Sometimes the slow file transfer can be attributed to an incorrect file system. The Apple File System (APFS) has long replaced the HFS+ version. It is now preferred format on SSDs, flash drives, and encryption. The reason you need to format your drive to APFS is because it is the file system that works best with Mac operating systems. It means that your USB drive is not completely compatible with your Mac if you can also use it on a computer running on a different OS, like Windows.

Here are the steps that will help you format the drive to APFS:

  1. On your Mac, open the Disk Utility. Connect your USB drive.
  2. Click Show All Devices under the View tab.
  3. From the left pane of the window, choose your USB drive, then click Partition.
  4. Check that Scheme is set to GUID Partition Map.
  5. Now, choose Mac OS Extended (Journaled) option under the format category.
  6. Click the Apply button.
  7. Next, click the Partition button, and select the USB drive.
  8. Right-click on it and from the dropdown menu that appears, choose Convert to APFS.
  9. You will see a completed message after the conversion is complete.
  10. Click the Done button to complete the process.

Another way to convert your USB drive is to use Terminal. Here are the steps you should follow:

  1. Go to the Utilities folder and launch Terminal.
  2. Type in the command diskutil list in the Terminal window. This command will provide all the disks connected to the Mac.
  3. Choose the drive with the APFS file system from the list. Be careful while selecting the flash drive.
  4. Type in the command: diskutil apfs createContainer/dev/<identifier>. (Identifier is the letter assigned to the flash drive). The command will begin the process and notify you as soon as the disk changes to the file system.
  5. You must add volume to the new disk. Enter the command: diskutil apfs add Volume <identifier> APFS<newAPFS>. It will replace the identifier with a new APFS container.

After completion, you can check the changed properties of the drive.

Method 4: Delete Problematic Finder Preference Files.

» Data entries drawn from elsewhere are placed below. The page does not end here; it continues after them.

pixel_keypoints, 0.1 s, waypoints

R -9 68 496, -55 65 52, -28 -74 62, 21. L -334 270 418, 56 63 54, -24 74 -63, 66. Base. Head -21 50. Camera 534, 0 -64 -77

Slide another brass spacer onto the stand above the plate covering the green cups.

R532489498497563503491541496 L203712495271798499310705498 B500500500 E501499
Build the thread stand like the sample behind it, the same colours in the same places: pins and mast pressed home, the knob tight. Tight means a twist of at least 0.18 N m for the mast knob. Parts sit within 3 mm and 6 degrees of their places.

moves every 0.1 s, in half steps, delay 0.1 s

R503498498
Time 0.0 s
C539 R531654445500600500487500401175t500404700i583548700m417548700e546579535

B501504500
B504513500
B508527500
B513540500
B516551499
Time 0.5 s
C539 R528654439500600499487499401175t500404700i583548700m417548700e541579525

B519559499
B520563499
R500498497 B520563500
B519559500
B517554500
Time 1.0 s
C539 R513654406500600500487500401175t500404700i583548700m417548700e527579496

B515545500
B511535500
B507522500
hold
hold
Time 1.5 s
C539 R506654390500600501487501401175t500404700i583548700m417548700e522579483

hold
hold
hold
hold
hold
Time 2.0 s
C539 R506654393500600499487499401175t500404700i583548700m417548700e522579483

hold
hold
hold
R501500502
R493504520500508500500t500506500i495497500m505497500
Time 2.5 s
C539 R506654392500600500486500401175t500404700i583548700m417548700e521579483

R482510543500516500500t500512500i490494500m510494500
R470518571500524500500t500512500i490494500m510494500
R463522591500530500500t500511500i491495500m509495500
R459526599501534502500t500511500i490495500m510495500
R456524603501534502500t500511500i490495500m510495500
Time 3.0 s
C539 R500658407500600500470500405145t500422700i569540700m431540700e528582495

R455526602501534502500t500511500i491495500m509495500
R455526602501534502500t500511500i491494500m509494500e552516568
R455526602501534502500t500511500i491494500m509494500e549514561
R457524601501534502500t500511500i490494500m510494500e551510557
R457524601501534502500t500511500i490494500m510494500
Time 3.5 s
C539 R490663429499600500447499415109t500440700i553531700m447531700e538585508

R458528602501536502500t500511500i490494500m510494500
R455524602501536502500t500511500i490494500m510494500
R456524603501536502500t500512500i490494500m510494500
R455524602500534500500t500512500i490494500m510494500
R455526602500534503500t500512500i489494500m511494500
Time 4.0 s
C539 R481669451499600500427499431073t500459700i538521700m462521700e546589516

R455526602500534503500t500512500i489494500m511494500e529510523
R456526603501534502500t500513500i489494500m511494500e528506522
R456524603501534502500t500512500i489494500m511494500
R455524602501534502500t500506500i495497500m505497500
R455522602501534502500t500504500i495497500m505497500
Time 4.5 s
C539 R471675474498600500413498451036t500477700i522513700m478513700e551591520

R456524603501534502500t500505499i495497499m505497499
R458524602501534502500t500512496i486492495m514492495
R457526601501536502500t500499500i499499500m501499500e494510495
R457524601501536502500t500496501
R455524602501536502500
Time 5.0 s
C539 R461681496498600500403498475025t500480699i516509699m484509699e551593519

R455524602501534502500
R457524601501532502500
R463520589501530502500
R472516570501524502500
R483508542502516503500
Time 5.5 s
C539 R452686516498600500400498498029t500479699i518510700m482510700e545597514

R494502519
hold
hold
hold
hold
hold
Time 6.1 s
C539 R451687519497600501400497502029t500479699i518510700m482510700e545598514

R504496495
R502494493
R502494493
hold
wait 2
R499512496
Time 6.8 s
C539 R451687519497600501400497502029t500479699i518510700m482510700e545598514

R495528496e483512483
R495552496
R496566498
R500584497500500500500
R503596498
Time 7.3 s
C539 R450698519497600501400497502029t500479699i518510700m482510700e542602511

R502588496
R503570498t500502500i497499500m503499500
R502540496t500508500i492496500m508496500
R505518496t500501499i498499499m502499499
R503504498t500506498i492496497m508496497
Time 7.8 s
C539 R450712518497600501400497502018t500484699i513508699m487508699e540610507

In some cases, the preferences files associated with the Finder app could be corrupted or broken, causing file transfer to be slow. To fix this, the best way is to delete Finder Preferences.

To do this, follow the steps below:

  1. Search for ~/Library/Preferences/ in the Spotlight bar, and click the top result to open the Preferences folder.
  2. In the new window, locate this file com.apple.finder.plist.
  3. Right-click and select Move to Trash.
  4. Now close the folder and restart your Mac.

Note: It’s harmless to delete a .plist file because after rebooting, your Mac will regenerate the deleted preference file itself.


The slow copying on Big Sur issue can be very annoying as we are used to quick file transfers on Mac. But the problem does happen now and then, particularly when you just upgraded your Mac to a newer macOS version. The fixes above should help you resolve the issue and get Finder functioning normally again.